Pourtant, dans les instructions officielles au sujet des langues à l’école, le discours à propos des enfants qui vivent des situations plurilingues se modifie. Pour deux langues en particulier, les enseignants sont encouragés à prendre en compte les acquis hors-scolaires de l’enfant : les programmes d’arabe, tout particulièrement, considèrent comme des ressources l’ensemble de la communauté d’apprenants (qu’ils soient ou non familiarisés avec la langue arabe) :

‘Tout en partant de ce que l’élève sait déjà ou croit parfois connaître sur le monde arabe, l’enseignant favorise une attitude active chez l’enfant (…) est attentif à concevoir l’ensemble des activités en fonction d’enfants non dialectophones et ne disposant d’aucun pré-requis. L’ouverture à l’altérité passe alors par la mise en valeur du potentiel représenté par les différentes cultures des élèves de la classe. Le vécu des élèves sert de passerelles vers des manifestations plus savantes de cette culture. (2002, 2007)’

Et pour le portugais les enseignants sont invités à exposer les élèves à la variante parlée par un élève lusophone non portugais. Mais ne sont pas abordés, dans les programmes, le recours aux acquis des élèves dans des cadres qui ne sont ni scolaires ni familiaux : le marché, les vacances, les contacts professionnels de proches, les centres de vacances ou de loisirs…

Cependant, le « développement de la sensibilité aux différences et à la diversité culturelle » est considéré comme un objectif important :

‘Comme dans les autres apprentissages, la pédagogie en langue vivante s’appuie sur l’expérience concrète de la classe ou de l’environnement immédiat de l’élève. C’est dans cet environnement familier qu’est ancrée la dimension fonctionnelle de la langue (…). Cette proximité permet de développer la langue de communication immédiate  (B. O. préambule commun, août 2007, spécial langues régionales, septembre 2007)’

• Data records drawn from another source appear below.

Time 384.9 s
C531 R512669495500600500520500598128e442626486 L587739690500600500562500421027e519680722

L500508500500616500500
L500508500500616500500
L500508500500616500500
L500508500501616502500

Cette diversité culturelle présente dans l’environnement proche des élèves est prise en compte différemment selon les langues. La sollicitation est importante pour les langues régionales (ibid) :

‘L’apprentissage ne peut se faire qu’au prix d’une exposition suffisante à la langue et d’une pratique régulière de celle-ci (…) On prendra appui sur la sensibilisation à la langue qui peut exister soit dans le cadre social soit dans le cadre scolaire. (…) Le caractère authentique des acquisitions culturelles visées est assuré par l’observation du patrimoine de proximité ou du patrimoine plus lointain.’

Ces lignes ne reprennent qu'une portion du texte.